I used to be the neighbor with the ever dulling saw. Truth be told, some days I still am.

sharp sawBut now, when I find myself toiling away and making what seems like no progress on the task at hand, I stop, at least for a moment. But often for longer. I may take a 20-minute break or go for walk. Sometimes I spend a few minutes doing nothing but taking deep breaths and counting each inhale and exhale.

Just a couple minutes ago, after staring blankly at my screen for a while, I dropped down on my elbows next to my desk and held a plank until I collapsed to the floor. I’m a bit dizzy now from getting back up too quickly. My heart’s racing and my abdomen is trembling palpably. I feel good. And I’m looking at my work with fresh eyes and the words feel like they’re flowing.

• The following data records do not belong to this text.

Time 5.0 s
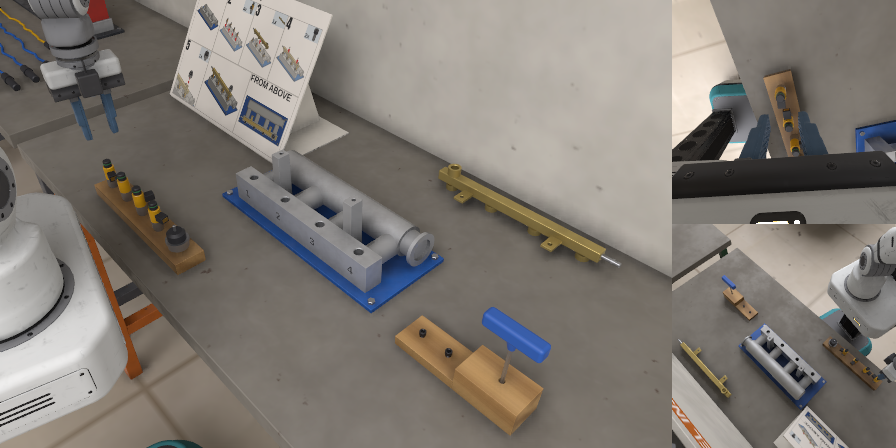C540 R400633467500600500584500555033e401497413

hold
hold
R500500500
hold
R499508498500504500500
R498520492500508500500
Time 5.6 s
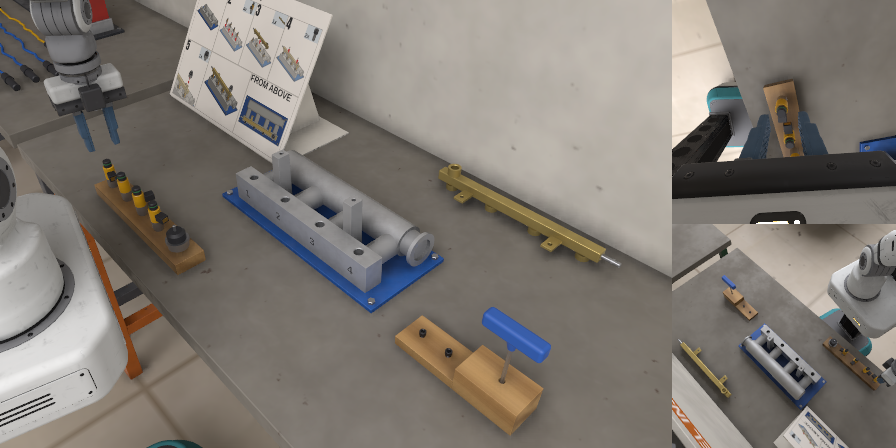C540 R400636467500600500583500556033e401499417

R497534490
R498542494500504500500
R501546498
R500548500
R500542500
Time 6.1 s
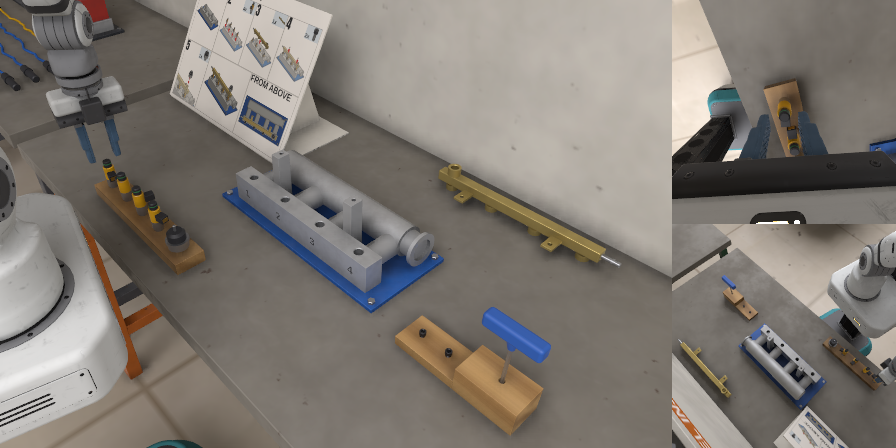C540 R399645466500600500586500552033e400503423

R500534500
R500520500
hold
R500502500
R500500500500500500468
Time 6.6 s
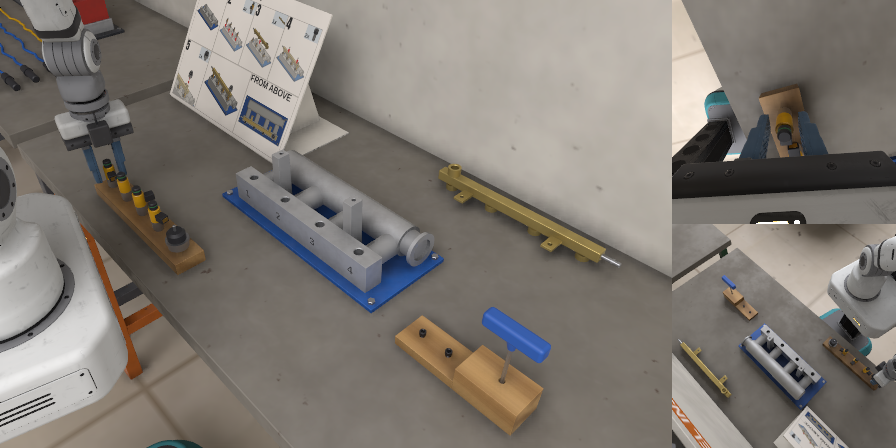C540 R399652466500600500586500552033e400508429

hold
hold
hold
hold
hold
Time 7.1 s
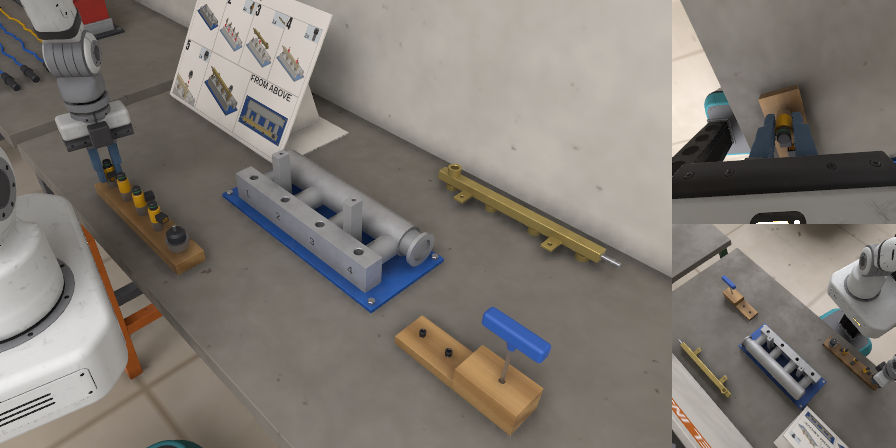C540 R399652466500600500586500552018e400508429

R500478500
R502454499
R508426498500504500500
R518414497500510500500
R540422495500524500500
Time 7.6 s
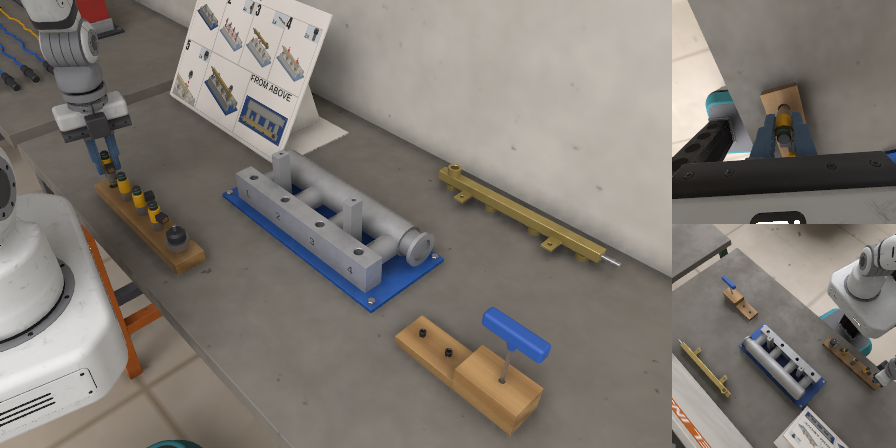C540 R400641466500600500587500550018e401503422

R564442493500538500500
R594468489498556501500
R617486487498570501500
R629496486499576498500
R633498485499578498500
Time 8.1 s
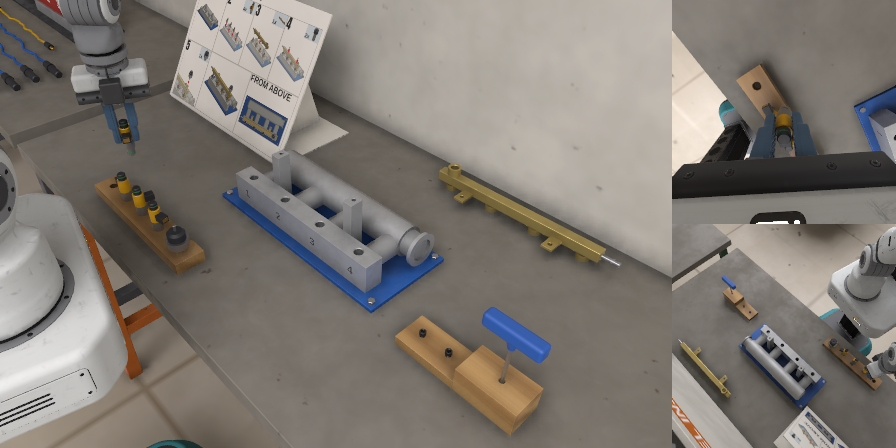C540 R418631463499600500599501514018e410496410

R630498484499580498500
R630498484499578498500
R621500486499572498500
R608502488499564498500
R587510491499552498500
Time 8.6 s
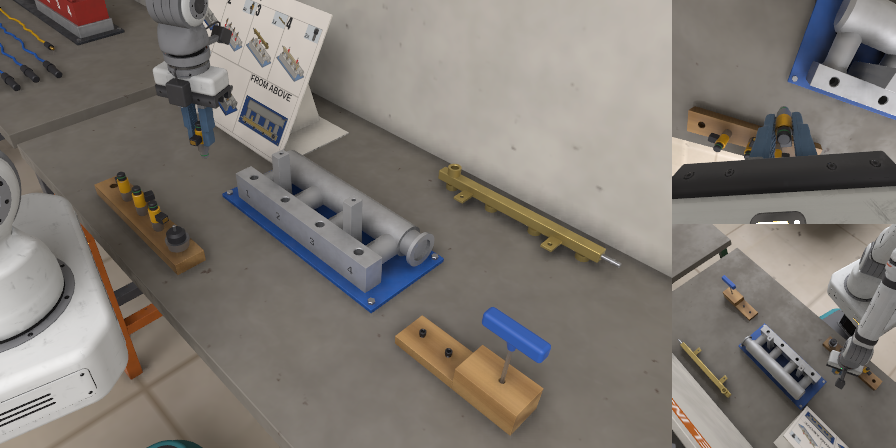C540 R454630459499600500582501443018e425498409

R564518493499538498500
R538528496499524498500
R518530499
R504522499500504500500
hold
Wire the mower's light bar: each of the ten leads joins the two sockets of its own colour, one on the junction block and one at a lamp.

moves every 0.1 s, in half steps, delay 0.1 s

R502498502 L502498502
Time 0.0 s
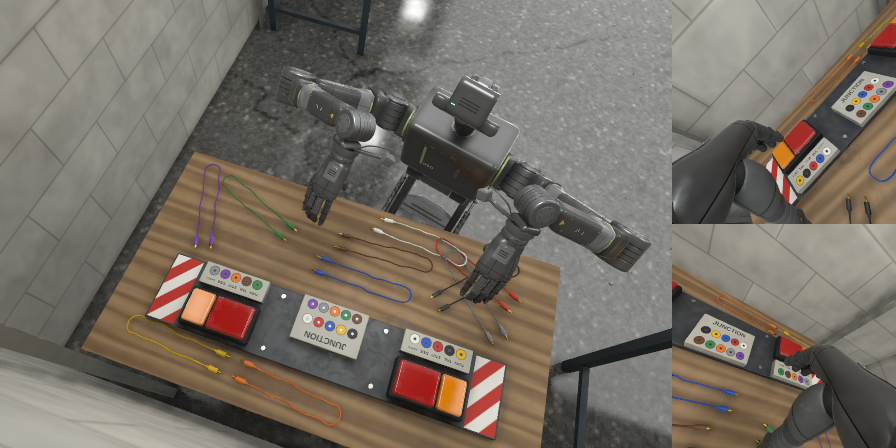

I have “sharpened my saw.”

Covey’s 7th habit is not necessarily about getting “ un-stuck” in the completion of specific task or project (though I have found that its components do wonders for that). It is about continuous self-renewal, life long learning and growth. It targets four basic areas in which self-improvement can be highly leveraged to enhance, often dramatically, our experience of and performance in every other area our lives. Here are the areas Covey describes:

Physical: Beneficial eating, exercising, and resting
Social/Emotional: Making social and meaningful connections with others
Mental: Learning, reading, writing, and teaching
Spiritual: Spending time in nature, expanding spiritual self through meditation, music, art, prayer, or service

My approach has been to implement and maintain a daily practice that I adapted from James Altucher’s take on this idea (“How to Be THE LUCKIEST GUY ON THE PLANET in 4 Easy Steps”). I’m sure I’ll flesh out a few of these further in the future, but here is what that looks like for me:

Physical:
Do some pushups, squats, or a plank, walk instead of drive to the library or the local Starbucks, replace some sitting time with standing time, cold showers, get 8 hours of sleep, avoid foods with added sugar
Social/Emotional:
Write to/call a dear friend or loved one, reconnect with an old colleague/client/professional contact, have a coffee/drink/meal with a close friend, wrestle with my daughters, watch standup comedy, minimize or eliminate contact with people whose negative energy regularly drains my own
Mental:
Read, write, play brain games on Lumosity, exercise my “idea muscle” (see James’ post, linked above)
Spiritual:
Go outdoors, sit quietly, do a guided meditation (from YouTube, iTunes, Headspace, you name it)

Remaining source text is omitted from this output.